“I’ve worn that one before” – Mancini, midfielders and dresses

I’ve just got back from holiday, it was lovely – thanks for asking, but before I went, my girlfriend and I had to go shopping to get some more dresses for her to wear whilst we were there. The reason being that she didn’t have any. I didn’t really understand that because since we’ve been courting (If anyone has a problem with me speaking like it’s the 19th century then I shall duel them at sunrise) we have been out to dinner on numerous occasions and I had always seen her in a different dress. My initial concern was that there had been a robbery at her house and she hadn’t mentioned it to me because she knows I’ve watched too many action films involving Steven Seagal and vigilante action and that I’m of the belief that if a fat old man can take down a crime syndicate/corrupt faction of the CIA then I could probably annihilate a burglar. She told me that this wasn’t the case. “Have you given all your old dresses to charity?” was my next question – my girlfriend is an incredibly loving, generous and charitable person (“she’s going out with you” – I hear you cry) so it wouldn’t have surprised me if she had given away her clothes to those more needy. Again, this wasn’t the case. Apparently dresses become obsolete once they have been worn once. Now all of this convoluted nonsense about dresses does actually lead on to a football related point….

Roberto Mancini, manager of a club that has spent in excess of £300m on players in 3 years doesn’t think that he has enough midfielders after injuries to Nigel De Jong and James Milner.

Ignoring for a moment the fact that one of the players that Mancini is having to do without is a talent vacuum and the other is a thug who is only 10% pass completion better than employing one of Abramovic’s bodyguards to assault people it still sounds absolutely pathetic when you consider the resources available to Mancini. Against Fulham City went with a 4-4-2 featuring a midfield of David Silva, Samir Nasri, Gareth Barry and Yaya Toure. Vincent Kompany was also on the pitch and has previously had a decent stint as a defensive midfielder. Pablo Zabaletta was on the bench along with Adam Johnson who could quite easily have started on the wing allowing Mancini to field either Nasri or Silva more centrally, or giving him the option to bring them from the bench if he was concerned about resting either of them.

Football very rarely these days seems to have any sense of perspective or, in some cases of irony. Jose Mourinho complaining about Levante’s ability to utilize the dark arts would be satirical brilliance that Chris Norris could only dream of, if he hadn’t actually meant it. Occasionally you do get exceptions to this, with Tony Pulis giving a quite magnificent response when questioned whether the traveling had affected his team – if you haven’t seen it yet then I suggest you get onto youtube. With a sport so wonderfully up it’s own arse as football, where Christiano Ronaldo can compare his multi-million £ a year deal at Manchester United (where he won stuff) as modern day slavery, it probably shouldn’t come as a surprise that people are spouting ridiculous tripe.
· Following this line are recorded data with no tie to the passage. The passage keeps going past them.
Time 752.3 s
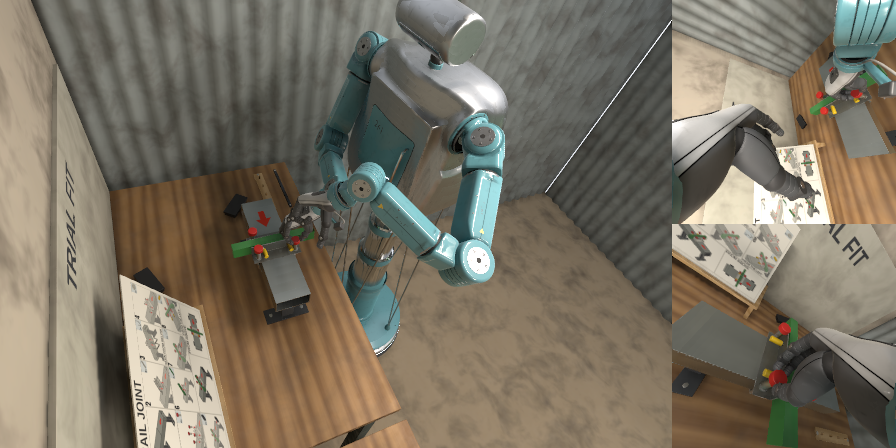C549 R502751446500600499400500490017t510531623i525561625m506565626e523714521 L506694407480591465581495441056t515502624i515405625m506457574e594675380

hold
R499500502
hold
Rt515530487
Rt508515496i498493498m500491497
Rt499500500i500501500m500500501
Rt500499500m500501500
However just because it’s unsurprising doesn’t mean it shouldn’t get knocked for six. Fulham manager Martin Jol is currently overseeing a team that started it’s season sometime in the late 1990’s and if Danny Murphy gets injured then he may have to play Hugh Grant as his deep lying playmaker, although he may get booked for bad acting if the referee spots it, however do you hear him bitching that he doesn’t have enough players? NO! Because he’s high as a kite and has probably just ordered six gangland executions, but that’s not the point. The point is that Mancini decided to take off by far his best player whilst 2-1 up in a game that they had been leading 2-0. It then went tits up because Fulham had some belief, had a go and because City bottled it.

To even hint that lack of resources had a modicum of influence on the result was rather pathetic, because just as my girlfriend has plenty of dresses, City have plenty of players. Of course they may not like the dresses that they have, they may think that they’ve over paid on a couple of English dresses when they could have gotten beautiful, silky, designer dresses from abroad for the same price, maybe even cheaper, they may even think a couple of them make them look fat – but that is another matter.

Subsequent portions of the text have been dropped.